Module 7: Advanced Metadata Use Cases in AI and Analytics
- Track feature lineage from raw data to model input, including transformation logic and drift metrics.
- Store model metadata (e.g., training dataset, hyperparameters, evaluation scores) in the repository.
- Link data quality metrics to specific model performance degradation events for root cause analysis.
- Implement metadata tagging for bias indicators and fairness assessments in training data.
- Enable model versioning traceability through metadata associations with code repositories and datasets.

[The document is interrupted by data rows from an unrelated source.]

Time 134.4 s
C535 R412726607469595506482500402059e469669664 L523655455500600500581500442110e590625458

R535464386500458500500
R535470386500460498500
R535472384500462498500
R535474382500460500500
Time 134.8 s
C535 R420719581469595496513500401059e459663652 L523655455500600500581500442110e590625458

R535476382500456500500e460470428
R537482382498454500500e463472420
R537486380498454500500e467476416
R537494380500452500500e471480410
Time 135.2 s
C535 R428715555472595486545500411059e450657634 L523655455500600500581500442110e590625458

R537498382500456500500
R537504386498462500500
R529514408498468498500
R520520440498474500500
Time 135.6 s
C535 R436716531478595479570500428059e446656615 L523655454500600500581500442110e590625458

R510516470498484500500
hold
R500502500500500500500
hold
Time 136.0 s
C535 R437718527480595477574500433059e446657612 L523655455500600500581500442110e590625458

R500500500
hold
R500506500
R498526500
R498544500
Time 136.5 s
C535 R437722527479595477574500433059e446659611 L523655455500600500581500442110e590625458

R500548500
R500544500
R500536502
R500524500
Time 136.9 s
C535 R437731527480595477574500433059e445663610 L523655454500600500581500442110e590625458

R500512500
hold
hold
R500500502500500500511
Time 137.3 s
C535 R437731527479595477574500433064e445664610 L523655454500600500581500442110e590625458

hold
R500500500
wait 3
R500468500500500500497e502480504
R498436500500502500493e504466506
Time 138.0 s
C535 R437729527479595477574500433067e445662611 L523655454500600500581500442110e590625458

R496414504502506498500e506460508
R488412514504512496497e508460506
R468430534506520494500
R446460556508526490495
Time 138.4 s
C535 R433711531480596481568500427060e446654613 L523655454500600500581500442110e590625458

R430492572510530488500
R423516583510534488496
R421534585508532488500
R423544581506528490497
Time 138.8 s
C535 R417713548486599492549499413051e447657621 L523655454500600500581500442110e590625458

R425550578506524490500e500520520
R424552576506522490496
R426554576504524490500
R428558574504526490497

- Support MLOps workflows by exposing metadata to model monitoring and retraining triggers.
- Integrate metadata repository with feature store platforms to maintain consistent feature definitions.
- Expose metadata on data drift and concept drift to data science teams via dashboard integrations.
Module 8: Performance Optimization and Operational Maintenance
- Monitor ingestion job performance and tune batch sizes to minimize source system load.
- Implement metadata caching strategies for high-frequency query endpoints.
- Optimize full-text search relevance by tuning analyzers and boosting critical metadata fields.
- Scale metadata storage independently based on growth projections for technical and business metadata.
- Develop alerting for ingestion failures, latency spikes, and storage threshold breaches.
- Plan for schema evolution in the repository itself, including backward compatibility during upgrades.
- Conduct定期 load testing on search and lineage query endpoints under realistic workloads.
- Document operational runbooks for common failure scenarios and recovery procedures.
Module 9: Change Management and Continuous Improvement
- Measure metadata repository adoption using metrics such as active users, search volume, and contribution rates.
- Establish feedback channels from data consumers to prioritize new features and fixes.
- Conduct quarterly business reviews with data governance council to assess ROI and alignment.
- Iterate on metadata models based on evolving analytics and regulatory requirements.
- Update training materials and onboarding workflows in response to observed user errors.
- Integrate user behavior analytics to identify underutilized or confusing repository features.
- Manage deprecation of legacy metadata systems with data migration and redirect strategies.
- Align metadata roadmap with enterprise data strategy and technology refresh cycles.